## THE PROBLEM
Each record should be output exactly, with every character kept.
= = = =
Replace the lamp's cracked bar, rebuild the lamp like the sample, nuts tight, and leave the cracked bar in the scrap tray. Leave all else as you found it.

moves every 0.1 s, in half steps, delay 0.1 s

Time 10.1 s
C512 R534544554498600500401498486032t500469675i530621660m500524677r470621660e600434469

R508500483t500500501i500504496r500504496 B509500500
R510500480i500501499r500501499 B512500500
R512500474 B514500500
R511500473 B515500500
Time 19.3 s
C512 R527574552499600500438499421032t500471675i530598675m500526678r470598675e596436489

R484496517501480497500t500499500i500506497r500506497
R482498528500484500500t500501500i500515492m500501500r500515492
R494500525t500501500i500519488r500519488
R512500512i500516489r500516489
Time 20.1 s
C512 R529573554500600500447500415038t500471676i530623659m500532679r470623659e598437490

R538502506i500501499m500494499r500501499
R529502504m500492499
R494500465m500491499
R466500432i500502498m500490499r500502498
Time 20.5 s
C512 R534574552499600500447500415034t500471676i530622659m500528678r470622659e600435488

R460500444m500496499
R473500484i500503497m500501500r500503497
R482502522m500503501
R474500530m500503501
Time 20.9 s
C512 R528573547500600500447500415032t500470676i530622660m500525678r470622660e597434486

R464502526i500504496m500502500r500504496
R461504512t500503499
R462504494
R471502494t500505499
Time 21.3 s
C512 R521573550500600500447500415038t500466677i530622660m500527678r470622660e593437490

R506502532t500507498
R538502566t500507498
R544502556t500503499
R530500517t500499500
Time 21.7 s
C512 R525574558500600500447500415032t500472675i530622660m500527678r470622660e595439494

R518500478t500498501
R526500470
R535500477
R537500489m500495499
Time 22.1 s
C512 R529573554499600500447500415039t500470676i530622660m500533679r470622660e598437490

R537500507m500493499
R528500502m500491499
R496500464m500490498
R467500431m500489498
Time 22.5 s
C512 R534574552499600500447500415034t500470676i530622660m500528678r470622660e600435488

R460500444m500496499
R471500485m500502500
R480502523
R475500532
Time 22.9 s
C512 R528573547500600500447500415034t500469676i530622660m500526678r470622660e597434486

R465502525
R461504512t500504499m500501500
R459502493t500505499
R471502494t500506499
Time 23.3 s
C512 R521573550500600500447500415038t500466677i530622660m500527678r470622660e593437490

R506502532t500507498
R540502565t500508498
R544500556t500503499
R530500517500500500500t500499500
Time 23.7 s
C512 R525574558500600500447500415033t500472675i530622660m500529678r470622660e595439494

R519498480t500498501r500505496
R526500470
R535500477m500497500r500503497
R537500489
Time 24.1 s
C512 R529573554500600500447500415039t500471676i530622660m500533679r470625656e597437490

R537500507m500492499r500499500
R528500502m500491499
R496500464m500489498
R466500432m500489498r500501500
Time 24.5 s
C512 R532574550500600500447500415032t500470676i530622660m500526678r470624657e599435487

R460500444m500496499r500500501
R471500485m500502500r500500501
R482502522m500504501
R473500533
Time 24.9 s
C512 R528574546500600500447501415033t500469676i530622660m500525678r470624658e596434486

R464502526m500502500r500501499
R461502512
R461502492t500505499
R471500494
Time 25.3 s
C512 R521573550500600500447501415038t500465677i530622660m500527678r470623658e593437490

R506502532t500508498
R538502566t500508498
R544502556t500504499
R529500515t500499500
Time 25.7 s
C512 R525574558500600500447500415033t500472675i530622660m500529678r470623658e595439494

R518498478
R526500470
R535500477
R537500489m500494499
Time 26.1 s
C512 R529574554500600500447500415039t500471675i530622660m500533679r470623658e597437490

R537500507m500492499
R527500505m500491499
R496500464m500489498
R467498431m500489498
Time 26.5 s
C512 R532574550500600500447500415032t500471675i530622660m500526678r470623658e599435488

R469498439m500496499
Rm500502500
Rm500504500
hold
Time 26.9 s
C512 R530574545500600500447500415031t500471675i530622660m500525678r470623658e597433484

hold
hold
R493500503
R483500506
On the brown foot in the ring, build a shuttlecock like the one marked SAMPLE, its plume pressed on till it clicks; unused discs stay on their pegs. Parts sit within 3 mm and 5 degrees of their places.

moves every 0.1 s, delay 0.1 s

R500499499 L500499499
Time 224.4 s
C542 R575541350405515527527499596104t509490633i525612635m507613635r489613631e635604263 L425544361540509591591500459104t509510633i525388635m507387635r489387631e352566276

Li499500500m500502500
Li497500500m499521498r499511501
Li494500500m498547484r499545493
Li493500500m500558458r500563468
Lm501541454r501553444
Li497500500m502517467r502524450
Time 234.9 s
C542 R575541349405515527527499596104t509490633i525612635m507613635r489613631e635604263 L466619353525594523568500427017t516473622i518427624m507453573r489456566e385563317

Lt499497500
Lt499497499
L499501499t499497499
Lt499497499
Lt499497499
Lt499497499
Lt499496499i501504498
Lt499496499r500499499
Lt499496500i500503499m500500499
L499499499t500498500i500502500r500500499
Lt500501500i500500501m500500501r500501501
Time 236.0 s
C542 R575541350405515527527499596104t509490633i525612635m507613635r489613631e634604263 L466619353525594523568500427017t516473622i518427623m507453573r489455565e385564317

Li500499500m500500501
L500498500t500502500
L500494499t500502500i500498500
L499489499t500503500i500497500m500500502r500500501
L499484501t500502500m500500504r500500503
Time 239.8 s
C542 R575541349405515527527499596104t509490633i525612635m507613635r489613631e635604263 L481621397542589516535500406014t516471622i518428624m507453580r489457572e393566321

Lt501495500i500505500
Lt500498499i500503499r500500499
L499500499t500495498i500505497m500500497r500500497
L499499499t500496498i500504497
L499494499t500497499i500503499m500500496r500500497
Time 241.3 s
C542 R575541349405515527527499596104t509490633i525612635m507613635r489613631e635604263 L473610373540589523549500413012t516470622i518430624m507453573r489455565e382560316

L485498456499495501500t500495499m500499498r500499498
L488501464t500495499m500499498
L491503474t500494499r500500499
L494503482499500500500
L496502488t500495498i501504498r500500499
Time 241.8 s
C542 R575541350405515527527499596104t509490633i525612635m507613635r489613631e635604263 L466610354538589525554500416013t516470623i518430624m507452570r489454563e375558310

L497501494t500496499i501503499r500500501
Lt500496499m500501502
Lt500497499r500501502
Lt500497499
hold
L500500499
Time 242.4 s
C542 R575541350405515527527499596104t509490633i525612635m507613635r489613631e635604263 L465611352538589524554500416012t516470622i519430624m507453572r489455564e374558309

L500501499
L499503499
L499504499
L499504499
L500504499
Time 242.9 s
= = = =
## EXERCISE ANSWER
Replace the lamp's cracked bar, rebuild the lamp like the sample, nuts tight, and leave the cracked bar in the scrap tray. Leave all else as you found it.

moves every 0.1 s, in half steps, delay 0.1 s

Time 10.1 s
C512 R534544554498600500401498486032t500469675i530621660m500524677r470621660e600434469

R508500483t500500501i500504496r500504496 B509500500
R510500480i500501499r500501499 B512500500
R512500474 B514500500
R511500473 B515500500
Time 19.3 s
C512 R527574552499600500438499421032t500471675i530598675m500526678r470598675e596436489

R484496517501480497500t500499500i500506497r500506497
R482498528500484500500t500501500i500515492m500501500r500515492
R494500525t500501500i500519488r500519488
R512500512i500516489r500516489
Time 20.1 s
C512 R529573554500600500447500415038t500471676i530623659m500532679r470623659e598437490

R538502506i500501499m500494499r500501499
R529502504m500492499
R494500465m500491499
R466500432i500502498m500490499r500502498
Time 20.5 s
C512 R534574552499600500447500415034t500471676i530622659m500528678r470622659e600435488

R460500444m500496499
R473500484i500503497m500501500r500503497
R482502522m500503501
R474500530m500503501
Time 20.9 s
C512 R528573547500600500447500415032t500470676i530622660m500525678r470622660e597434486

R464502526i500504496m500502500r500504496
R461504512t500503499
R462504494
R471502494t500505499
Time 21.3 s
C512 R521573550500600500447500415038t500466677i530622660m500527678r470622660e593437490

R506502532t500507498
R538502566t500507498
R544502556t500503499
R530500517t500499500
Time 21.7 s
C512 R525574558500600500447500415032t500472675i530622660m500527678r470622660e595439494

R518500478t500498501
R526500470
R535500477
R537500489m500495499
Time 22.1 s
C512 R529573554499600500447500415039t500470676i530622660m500533679r470622660e598437490

R537500507m500493499
R528500502m500491499
R496500464m500490498
R467500431m500489498
Time 22.5 s
C512 R534574552499600500447500415034t500470676i530622660m500528678r470622660e600435488

R460500444m500496499
R471500485m500502500
R480502523
R475500532
Time 22.9 s
C512 R528573547500600500447500415034t500469676i530622660m500526678r470622660e597434486

R465502525
R461504512t500504499m500501500
R459502493t500505499
R471502494t500506499
Time 23.3 s
C512 R521573550500600500447500415038t500466677i530622660m500527678r470622660e593437490

R506502532t500507498
R540502565t500508498
R544500556t500503499
R530500517500500500500t500499500
Time 23.7 s
C512 R525574558500600500447500415033t500472675i530622660m500529678r470622660e595439494

R519498480t500498501r500505496
R526500470
R535500477m500497500r500503497
R537500489
Time 24.1 s
C512 R529573554500600500447500415039t500471676i530622660m500533679r470625656e597437490

R537500507m500492499r500499500
R528500502m500491499
R496500464m500489498
R466500432m500489498r500501500
Time 24.5 s
C512 R532574550500600500447500415032t500470676i530622660m500526678r470624657e599435487

R460500444m500496499r500500501
R471500485m500502500r500500501
R482502522m500504501
R473500533
Time 24.9 s
C512 R528574546500600500447501415033t500469676i530622660m500525678r470624658e596434486

R464502526m500502500r500501499
R461502512
R461502492t500505499
R471500494
Time 25.3 s
C512 R521573550500600500447501415038t500465677i530622660m500527678r470623658e593437490

R506502532t500508498
R538502566t500508498
R544502556t500504499
R529500515t500499500
Time 25.7 s
C512 R525574558500600500447500415033t500472675i530622660m500529678r470623658e595439494

R518498478
R526500470
R535500477
R537500489m500494499
Time 26.1 s
C512 R529574554500600500447500415039t500471675i530622660m500533679r470623658e597437490

R537500507m500492499
R527500505m500491499
R496500464m500489498
R467498431m500489498
Time 26.5 s
C512 R532574550500600500447500415032t500471675i530622660m500526678r470623658e599435488

R469498439m500496499
Rm500502500
Rm500504500
hold
Time 26.9 s
C512 R530574545500600500447500415031t500471675i530622660m500525678r470623658e597433484

hold
hold
R493500503
R483500506
On the brown foot in the ring, build a shuttlecock like the one marked SAMPLE, its plume pressed on till it clicks; unused discs stay on their pegs. Parts sit within 3 mm and 5 degrees of their places.

moves every 0.1 s, delay 0.1 s

R500499499 L500499499
Time 224.4 s
C542 R575541350405515527527499596104t509490633i525612635m507613635r489613631e635604263 L425544361540509591591500459104t509510633i525388635m507387635r489387631e352566276

Li499500500m500502500
Li497500500m499521498r499511501
Li494500500m498547484r499545493
Li493500500m500558458r500563468
Lm501541454r501553444
Li497500500m502517467r502524450
Time 234.9 s
C542 R575541349405515527527499596104t509490633i525612635m507613635r489613631e635604263 L466619353525594523568500427017t516473622i518427624m507453573r489456566e385563317

Lt499497500
Lt499497499
L499501499t499497499
Lt499497499
Lt499497499
Lt499497499
Lt499496499i501504498
Lt499496499r500499499
Lt499496500i500503499m500500499
L499499499t500498500i500502500r500500499
Lt500501500i500500501m500500501r500501501
Time 236.0 s
C542 R575541350405515527527499596104t509490633i525612635m507613635r489613631e634604263 L466619353525594523568500427017t516473622i518427623m507453573r489455565e385564317

Li500499500m500500501
L500498500t500502500
L500494499t500502500i500498500
L499489499t500503500i500497500m500500502r500500501
L499484501t500502500m500500504r500500503
Time 239.8 s
C542 R575541349405515527527499596104t509490633i525612635m507613635r489613631e635604263 L481621397542589516535500406014t516471622i518428624m507453580r489457572e393566321

Lt501495500i500505500
Lt500498499i500503499r500500499
L499500499t500495498i500505497m500500497r500500497
L499499499t500496498i500504497
L499494499t500497499i500503499m500500496r500500497
Time 241.3 s
C542 R575541349405515527527499596104t509490633i525612635m507613635r489613631e635604263 L473610373540589523549500413012t516470622i518430624m507453573r489455565e382560316

L485498456499495501500t500495499m500499498r500499498
L488501464t500495499m500499498
L491503474t500494499r500500499
L494503482499500500500
L496502488t500495498i501504498r500500499
Time 241.8 s
C542 R575541350405515527527499596104t509490633i525612635m507613635r489613631e635604263 L466610354538589525554500416013t516470623i518430624m507452570r489454563e375558310

L497501494t500496499i501503499r500500501
Lt500496499m500501502
Lt500497499r500501502
Lt500497499
hold
L500500499
Time 242.4 s
C542 R575541350405515527527499596104t509490633i525612635m507613635r489613631e635604263 L465611352538589524554500416012t516470622i519430624m507453572r489455564e374558309

L500501499
L499503499
L499504499
L499504499
L500504499
Time 242.9 s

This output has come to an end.